Les banques qui financent les residences secondaires
SOMMAIRE
Aujourd’hui, 10% des Français sont propriétaires de 3 millions de résidences secondaires, réparties entre montagne, mer et campagne. 

Si à votre tour vous envisagez ce type d’investissement et avant même de rechercher un prêt immobilier pour financer votre future résidence secondaire, nous vous conseillons d’évaluer les charges que devrez supporter, de faire quelques projections financières en termes de revente et de simuler les taxes et impôts dont vous devrez vous acquitter. Sur le montant des loyers tout d’abord, si vous décidez de louer votre bien de temps à autre dans l’année et sur la plus-value en cas de revente. 

Le dossier complet de Créditas pour mesurer les risques et financer un achat maîtrisé.
Pret epargne logement pour la residence secondaire

Les aspects essentiels du financement

Le financement d’une résidence secondaire s’effectue dans les mêmes conditions que pour une résidence principale ou qu’un investissement locatif. Sauf cas particulier du prêt in fine que nous verrons plus loin, la différence se situe principalement au niveau de l’analyse de risque, deux cas de figure pouvant se présenter.

  1. Vous êtes propriétaire de votre logement principal et vous remboursez déjà un prêt immobilier. Vous devrez alors tenir compte des remboursements en cours dans le calcul du taux d’endettement.
  2. Il s’agit de votre 1er projet immobilier. Les banques considèrent que la priorité de l’investissement immobilier reste le logement principal et se montrent généralement plus exigeantes pour ce type de financement. Il sera sans doute utile de disposer d’un apport personnel significatif.

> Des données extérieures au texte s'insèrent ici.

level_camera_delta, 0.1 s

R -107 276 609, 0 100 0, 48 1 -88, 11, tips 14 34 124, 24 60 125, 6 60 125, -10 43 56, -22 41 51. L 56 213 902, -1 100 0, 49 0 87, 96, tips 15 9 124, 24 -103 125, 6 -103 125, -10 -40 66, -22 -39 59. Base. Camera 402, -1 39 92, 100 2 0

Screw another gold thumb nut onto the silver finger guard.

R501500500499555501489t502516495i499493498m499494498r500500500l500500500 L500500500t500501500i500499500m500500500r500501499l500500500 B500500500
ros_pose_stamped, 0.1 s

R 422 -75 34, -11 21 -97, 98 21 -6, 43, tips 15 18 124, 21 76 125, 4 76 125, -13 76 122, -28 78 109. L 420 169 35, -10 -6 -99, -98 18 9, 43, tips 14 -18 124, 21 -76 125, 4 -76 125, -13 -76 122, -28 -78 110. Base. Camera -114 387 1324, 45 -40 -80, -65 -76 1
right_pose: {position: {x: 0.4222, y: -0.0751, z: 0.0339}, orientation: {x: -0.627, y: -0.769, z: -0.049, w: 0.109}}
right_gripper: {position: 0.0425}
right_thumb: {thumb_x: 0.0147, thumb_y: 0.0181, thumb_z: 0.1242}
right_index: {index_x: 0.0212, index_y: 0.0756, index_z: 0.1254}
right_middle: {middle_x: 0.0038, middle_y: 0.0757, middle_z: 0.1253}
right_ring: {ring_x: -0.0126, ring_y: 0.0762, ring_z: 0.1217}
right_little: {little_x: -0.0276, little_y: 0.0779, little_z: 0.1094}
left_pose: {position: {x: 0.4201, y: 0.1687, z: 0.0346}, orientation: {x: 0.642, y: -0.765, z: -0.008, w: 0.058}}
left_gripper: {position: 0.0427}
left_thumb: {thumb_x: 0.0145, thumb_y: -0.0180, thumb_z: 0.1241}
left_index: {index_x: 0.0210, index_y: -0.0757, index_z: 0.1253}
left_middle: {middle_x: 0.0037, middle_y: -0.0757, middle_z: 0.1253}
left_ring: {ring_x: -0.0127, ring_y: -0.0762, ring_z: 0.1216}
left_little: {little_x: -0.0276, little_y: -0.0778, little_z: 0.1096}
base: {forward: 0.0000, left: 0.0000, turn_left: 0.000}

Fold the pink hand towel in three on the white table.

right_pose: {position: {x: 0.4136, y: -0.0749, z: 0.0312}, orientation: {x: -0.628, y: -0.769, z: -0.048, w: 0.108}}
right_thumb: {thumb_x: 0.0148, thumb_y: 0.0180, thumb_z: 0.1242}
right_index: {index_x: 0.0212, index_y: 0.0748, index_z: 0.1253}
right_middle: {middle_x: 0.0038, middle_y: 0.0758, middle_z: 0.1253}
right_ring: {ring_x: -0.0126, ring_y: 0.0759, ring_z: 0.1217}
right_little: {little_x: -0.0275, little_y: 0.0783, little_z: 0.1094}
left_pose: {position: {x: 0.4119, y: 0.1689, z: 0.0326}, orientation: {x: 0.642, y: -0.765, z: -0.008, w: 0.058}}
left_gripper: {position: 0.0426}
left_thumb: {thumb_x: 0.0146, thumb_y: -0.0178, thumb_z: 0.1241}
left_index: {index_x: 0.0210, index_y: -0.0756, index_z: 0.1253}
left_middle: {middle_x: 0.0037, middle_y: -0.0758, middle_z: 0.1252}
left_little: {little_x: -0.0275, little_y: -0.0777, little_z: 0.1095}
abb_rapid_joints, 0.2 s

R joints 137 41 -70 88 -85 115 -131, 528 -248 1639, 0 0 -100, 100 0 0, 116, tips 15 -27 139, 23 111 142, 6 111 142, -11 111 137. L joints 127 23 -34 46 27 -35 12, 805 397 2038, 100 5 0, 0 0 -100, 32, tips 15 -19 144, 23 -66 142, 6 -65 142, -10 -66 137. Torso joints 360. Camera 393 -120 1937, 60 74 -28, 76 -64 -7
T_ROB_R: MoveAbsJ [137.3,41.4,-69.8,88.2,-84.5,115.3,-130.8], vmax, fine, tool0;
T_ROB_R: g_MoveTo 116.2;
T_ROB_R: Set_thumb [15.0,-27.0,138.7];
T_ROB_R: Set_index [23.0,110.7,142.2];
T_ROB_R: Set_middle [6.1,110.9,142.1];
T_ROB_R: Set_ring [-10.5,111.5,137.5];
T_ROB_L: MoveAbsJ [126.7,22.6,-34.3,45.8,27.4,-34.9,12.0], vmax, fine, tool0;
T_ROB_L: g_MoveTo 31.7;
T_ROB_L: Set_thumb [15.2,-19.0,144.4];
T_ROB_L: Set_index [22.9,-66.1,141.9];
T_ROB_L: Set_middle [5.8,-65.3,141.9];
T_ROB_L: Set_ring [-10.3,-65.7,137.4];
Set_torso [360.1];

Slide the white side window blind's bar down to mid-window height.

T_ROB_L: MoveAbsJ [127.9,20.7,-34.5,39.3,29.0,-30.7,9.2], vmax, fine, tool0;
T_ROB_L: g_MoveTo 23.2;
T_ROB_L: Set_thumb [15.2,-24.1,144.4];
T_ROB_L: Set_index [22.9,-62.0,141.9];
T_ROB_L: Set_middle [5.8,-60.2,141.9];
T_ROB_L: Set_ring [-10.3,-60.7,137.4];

Ne comptez pas sur les prêts réglementés

Mis à part les prêts d’épargne-logement, vous ne pouvez bénéficier d’aucun prêt réglementé. Par ailleurs, les droits issus des PEL ne présentent pas beaucoup d’intérêt dans la mesure où les taux proposés sont supérieurs à ceux du marché. En revanche, les taux des CEL restent attractifs, même si les droits à prêts sont faibles. 

Important : en utilisant un prêt épargne logement, vous vous interdisez de louer le bien puisque les droits ne sont pas utilisables pour l'investissement locatif. 

Les intérêts intercalaires

Si vous financez un bien neuf (appartement en bord de mer en VEFA par exemple), vous devrez payer des intérêts intercalaires. Le principe est le suivant : la banque décaisse l'emprunt au fur et à mesure que le promoteur lance les appels de fonds. L’amortissement en revanche ne démarre qu’après le dernier décaissement, c’est-à-dire au moment de la livraison du bien. 

Entre-temps, vous verserez à l’organisme de prêt les intérêts intercalaires en fonction du montant décaissé et de la durée. 3 solutions s’offrent à vous :

  1. Demander le report du paiement jusqu'à la livraison du bien. Vous pourrez ensuite les financer en les intégrant au prêt immobilier.
  2. Demander à amortir progressivement le prêt, et ce, dès le premier décaissement.
  3. Payer les intérêts au fur et à mesure des décaissements jusqu’à la remise des clés.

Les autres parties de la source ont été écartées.